In the insurance industry, an insurance premium is the regular payment that is paid in to the policy by the policy holder. This can be annual, monthly or by another time period. At the end of every year it is common for an insurance company to reassess the policy and alter the insurance premium accordingly.
When taking out an insurance policy you will be assessed by several factors, mainly your risk of cashing out a payment. In a ratio correlated with this risk, the insurance company will determine the premium amount. The higher your risk, the higher the insurance premium, to the point where it may not be financially feasible to take on the policy.
An example of how risk might give you a high insurance premium is if you take out property insurance on your home, when located in a natural disaster prone region, such as on or nearby the San Andreas Fault line. Because your property is more likely to sustain structural damage from earthquakes your premium house insurance will be a lot higher than in a New York suburb.

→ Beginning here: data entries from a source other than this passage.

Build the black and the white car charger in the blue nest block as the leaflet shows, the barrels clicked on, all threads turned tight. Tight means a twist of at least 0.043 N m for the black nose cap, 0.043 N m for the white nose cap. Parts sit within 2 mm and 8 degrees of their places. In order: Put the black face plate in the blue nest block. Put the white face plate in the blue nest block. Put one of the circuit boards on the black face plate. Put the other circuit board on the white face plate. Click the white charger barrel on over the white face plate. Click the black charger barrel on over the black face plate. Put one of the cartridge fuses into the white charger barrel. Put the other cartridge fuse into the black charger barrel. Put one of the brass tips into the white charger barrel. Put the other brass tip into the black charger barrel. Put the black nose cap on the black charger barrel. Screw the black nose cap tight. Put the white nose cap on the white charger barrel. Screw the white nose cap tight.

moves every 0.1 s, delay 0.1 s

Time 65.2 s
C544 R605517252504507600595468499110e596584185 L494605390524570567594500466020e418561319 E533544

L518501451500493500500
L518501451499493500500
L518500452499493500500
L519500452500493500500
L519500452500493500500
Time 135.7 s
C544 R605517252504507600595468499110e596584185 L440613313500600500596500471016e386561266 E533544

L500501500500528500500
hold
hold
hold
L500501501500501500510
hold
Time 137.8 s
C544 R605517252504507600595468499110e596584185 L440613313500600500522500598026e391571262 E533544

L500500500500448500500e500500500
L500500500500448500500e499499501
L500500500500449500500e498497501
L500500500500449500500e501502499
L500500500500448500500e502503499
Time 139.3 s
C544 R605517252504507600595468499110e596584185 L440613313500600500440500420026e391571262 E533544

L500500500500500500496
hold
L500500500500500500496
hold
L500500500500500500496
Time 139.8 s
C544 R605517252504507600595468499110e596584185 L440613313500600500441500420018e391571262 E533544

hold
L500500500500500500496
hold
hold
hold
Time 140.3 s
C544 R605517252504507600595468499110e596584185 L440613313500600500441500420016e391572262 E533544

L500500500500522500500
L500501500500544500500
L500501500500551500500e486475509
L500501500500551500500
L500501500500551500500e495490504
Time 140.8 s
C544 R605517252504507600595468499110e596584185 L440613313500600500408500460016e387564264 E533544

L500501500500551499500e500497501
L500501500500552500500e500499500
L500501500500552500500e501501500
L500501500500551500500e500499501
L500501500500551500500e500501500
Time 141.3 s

If you work a dangerous job it may also be difficult to get medical insurance or health insurance. A perk of many jobs is the utilization of group insurance, where everybody falls under the same umbrella, instead of being individually risk assessed. Even if you fall ill before the annual premium reassessment, you will still get the same deal under the group terms, which would not happen with a private policy.
For those that cannot afford insurance premiums, even at the lowest form, various government run benefits programs exist, such as social security, unemployment benefits or benefits for military veterans.